Revenge of the Middle-Aged Woman Read online

Page 4


  ‘Everybody’s grumbling about it. There’s a protest meeting being organized.’

  This information excited Mr Sears so much that he took his first mouthful and I relaxed.

  Ours was a carefully developed friendship, which had taken years to mature. Before he had become housebound, Mr Sears had spent his days riding the buses. They were his passion and he had mastered the network of interconnecting routes, a king of the city. What he did not know about timetables, tickets and bus territory nobody knew. So, in a small way, I had made buses my business too.

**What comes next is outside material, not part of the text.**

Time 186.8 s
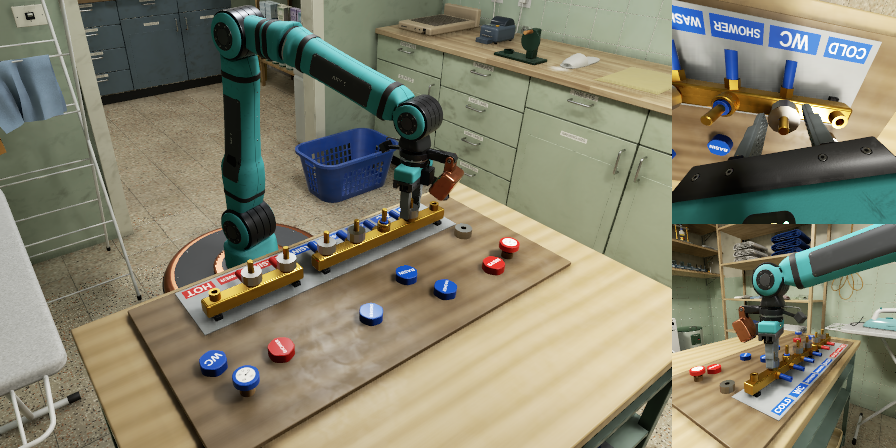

I told him about breakdowns, the latest adverts I had seen pasted on to their sides, and sometimes swung by the depot in Stockwell to give him an update.

  Mr Sears’ other great passion was Parsley, who treated number nine as her second home. If the subject of buses ran out, we talked about her and Ginger, the cat Mr Sears had once had.

  I checked up on the rota to see which of his Homecare nurses would put him to bed. ‘Marilyn’s coming this evening, Mr Sears. She’s the one you like.’ I heard that falsely cheerful note creep into my voice. It made me wince.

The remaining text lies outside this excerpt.